By that point Harper had made a kind of toastmaster's skit out of slagging his country while embracing the American way. Sample: "Canada appears content to become a second-tier socialistic country, boasting ever more loudly about its economy and social services to mask its second-rate status."

And by that point he was well along in his avowed effort to build a new Canadian right-wing base upon (this may sound familiar) gun rights lobbies, anti-choice crusaders, fundamentalist churches and other social conservative groups. In this election, for example, Harper's Conservatives drew a couple of candidates from Canada's wing of Focus on the Family, Dr. James Dobson's hard-right evangelical organization.

Where you tend to find such folks thickest on the ground is Harper's home province of Alberta, it being Canada's oil-rich version of Texas. Alberta's values are so different from those of most Canadians, yet so appealing to Harper, that he once urged his fellow Albertans to build "a firewall" around the province to repel the secular humanist forces stalking the wilds of Canada beyond.

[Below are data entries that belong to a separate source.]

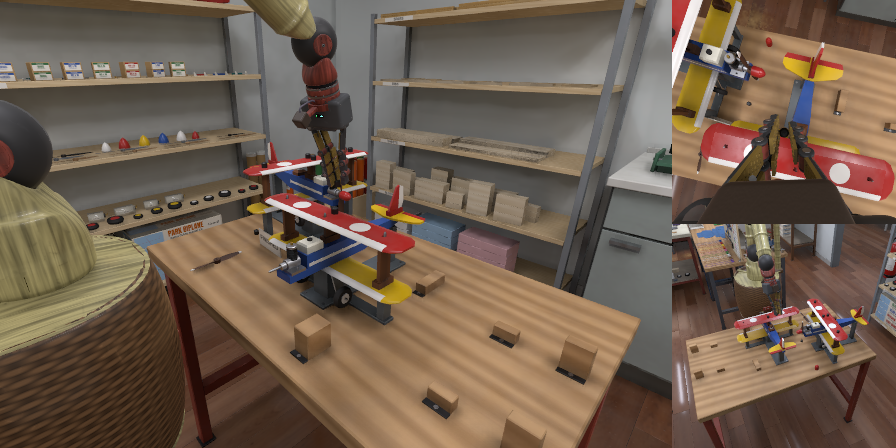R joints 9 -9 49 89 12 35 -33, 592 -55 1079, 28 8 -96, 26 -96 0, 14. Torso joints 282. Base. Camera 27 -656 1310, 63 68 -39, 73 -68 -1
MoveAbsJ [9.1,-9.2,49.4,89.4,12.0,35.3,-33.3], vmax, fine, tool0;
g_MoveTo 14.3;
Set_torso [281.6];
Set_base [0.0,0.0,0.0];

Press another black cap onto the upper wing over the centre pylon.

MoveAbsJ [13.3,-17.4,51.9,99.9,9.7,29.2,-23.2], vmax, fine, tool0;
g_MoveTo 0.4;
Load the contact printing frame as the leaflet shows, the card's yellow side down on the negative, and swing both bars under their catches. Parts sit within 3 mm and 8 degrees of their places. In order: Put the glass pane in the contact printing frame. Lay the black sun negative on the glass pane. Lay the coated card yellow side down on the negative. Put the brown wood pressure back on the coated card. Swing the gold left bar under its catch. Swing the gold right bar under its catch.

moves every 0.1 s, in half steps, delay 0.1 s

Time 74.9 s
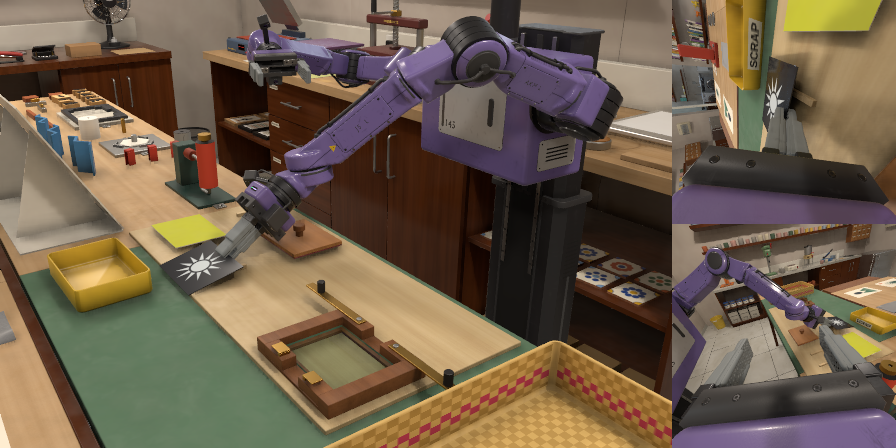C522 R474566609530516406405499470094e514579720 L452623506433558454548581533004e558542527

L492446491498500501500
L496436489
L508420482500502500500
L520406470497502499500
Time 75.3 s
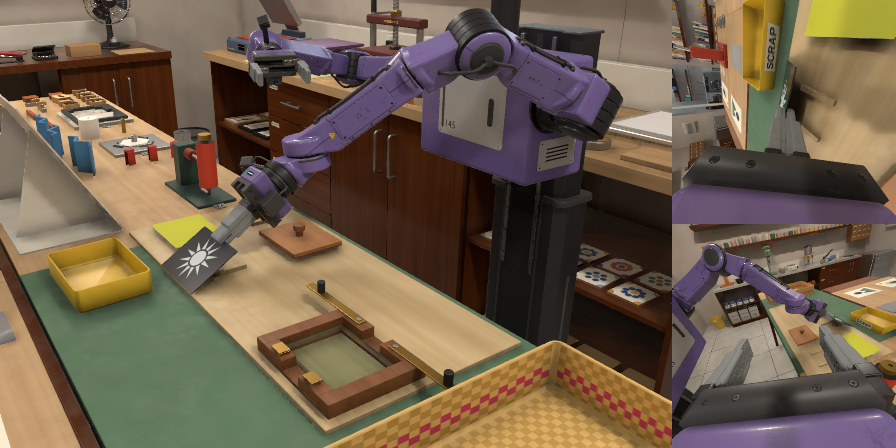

In his new job, of course, Harper is now in charge of the whole of Canada, which means, as someone suggested, that Toronto had better get ready to build its own firewall.

So yeah, U.S. conservatives have plenty of reason to happily assume that Canadians have finally gone all red state up here.

Except they haven't. Not much at all, really. The funny thing about Harper is that the only way he could win was by talking, and looking, like he wasn't so very conservative after all.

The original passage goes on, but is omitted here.